As it becomes the fact of educating children, many parents are a bit nasty. It is difficult to know when to start, how much detail you specify, and where the values fit. please do not worry. If you feel uncomfortable talking about sex with children, I am pleased that the media and their friends fill the gap. Do not you feel relieved so? Then continue reading
We live in a highly socialized society where children are in contact with sexual content early on. This may not be a good thing, but it urges the question and the expert say you should answer. "It is not too young," said pediatrician Doctor Charles Shubin of Baltimore's Mercy Family Care. "... In most cases, the child brings this form to 4-5 years old in some way."
If your child did not ask, Shubin suggests you do this question yourself, but it relates to the physical experience a child can reach at a personal level. For example, the birth of a cousin can be a starting point for obvious problems - how does a baby enter a mother? Please customize the level of detail based on your child's age and curiosity; follow their lead. Since young children like specific information, keep it simple and stop when children are satisfied. Senior children need more detail and need more guidance on family ethics and values. "In order to discuss sexual behavior and the effects of sexual behavior, you want all (and may admit) adolescent children (which are similar to the mobile goals specific to each child) I think, "Mr. Shubin said.
Do not you want to answer, afraid that your child will ask you a personal question? Gender is natural and positive but please keep it in mind to let the child know and remember that it is also private. Remember, your voice and body language are about your words; if you smile or act, you may make it difficult for your child to talk to you.
Many parents want to know that talking about contraceptive measures conveys a message that children can make love, but Shubin object to many experts. In our sexually loving society, your child understands the facts of life - it's up to you.
"I had sex with a boyfriend at the age of 16," Ashley Jones, 22, a young woman from the Georgian era, is 22 years old. "Suddenly my father wanted to talk about birds and bees, what was that time I liked ... it's too late." (The average age of the first sex at the Kindery Institute's children is 16.9 Years old, girls are 17.4 years old Sexuality education currently exists, usually taught basic, but it does not answer the question Young people really have such a situation from the perspective of sexual behavior What would have happened with that video, should I probably click on the internet? What if I were told that my best friend is gay?

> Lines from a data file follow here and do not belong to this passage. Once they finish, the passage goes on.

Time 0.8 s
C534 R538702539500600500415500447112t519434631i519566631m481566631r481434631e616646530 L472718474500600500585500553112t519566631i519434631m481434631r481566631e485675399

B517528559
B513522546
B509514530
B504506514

Is this because of my parents? I do not think so. I do not know you, but I have never talked like a "bird and bee" like "shame and jealousy". But that is quite another topic). Can you imagine parents intentionally interpreting child's jealousy as an essential part of life? Dad: "My son, when you travel, you look stupid, you should feel embarrassed when you look stupid. If someone sees you traveling," act something freely "In the future we can joke through beer and become 'socially elegant', and they realize that if your running skill is slightly undesirable it will be a safe person I will. Social skills "

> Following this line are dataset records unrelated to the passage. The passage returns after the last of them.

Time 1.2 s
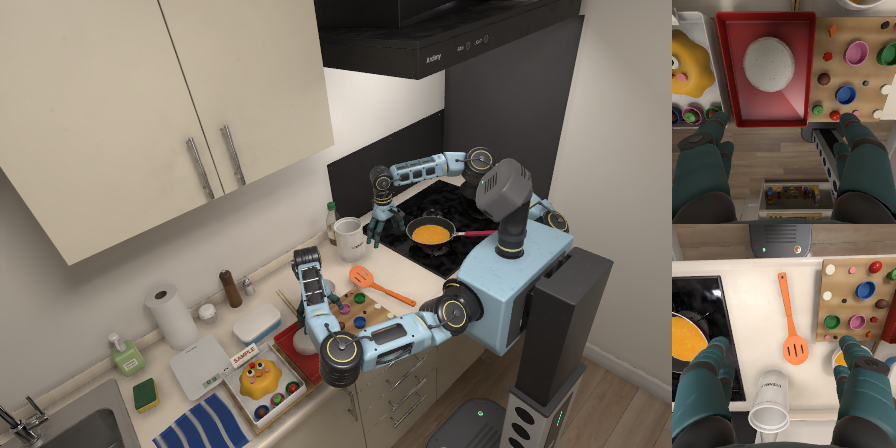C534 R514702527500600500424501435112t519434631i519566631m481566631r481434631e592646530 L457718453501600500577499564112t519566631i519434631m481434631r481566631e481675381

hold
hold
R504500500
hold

In most cultures it is considered contraindicated to talk about birds and bees, but moral correctness should raise interest rates when the problems caused by overpopulation may become unwieldy. Sex education must be an essential training at school Students can use Google's fifth roots for treatment but do not know the benefits of contraceptives. Most parents cause this problem by delaying the natural aspect of the child's sexual aspect. It did not know about contraceptives, and brought an enthusiastic sexually active youth seeking information on contraceptives. It is therefore important that we eliminate thorough suppression and moral emergence for greater profit.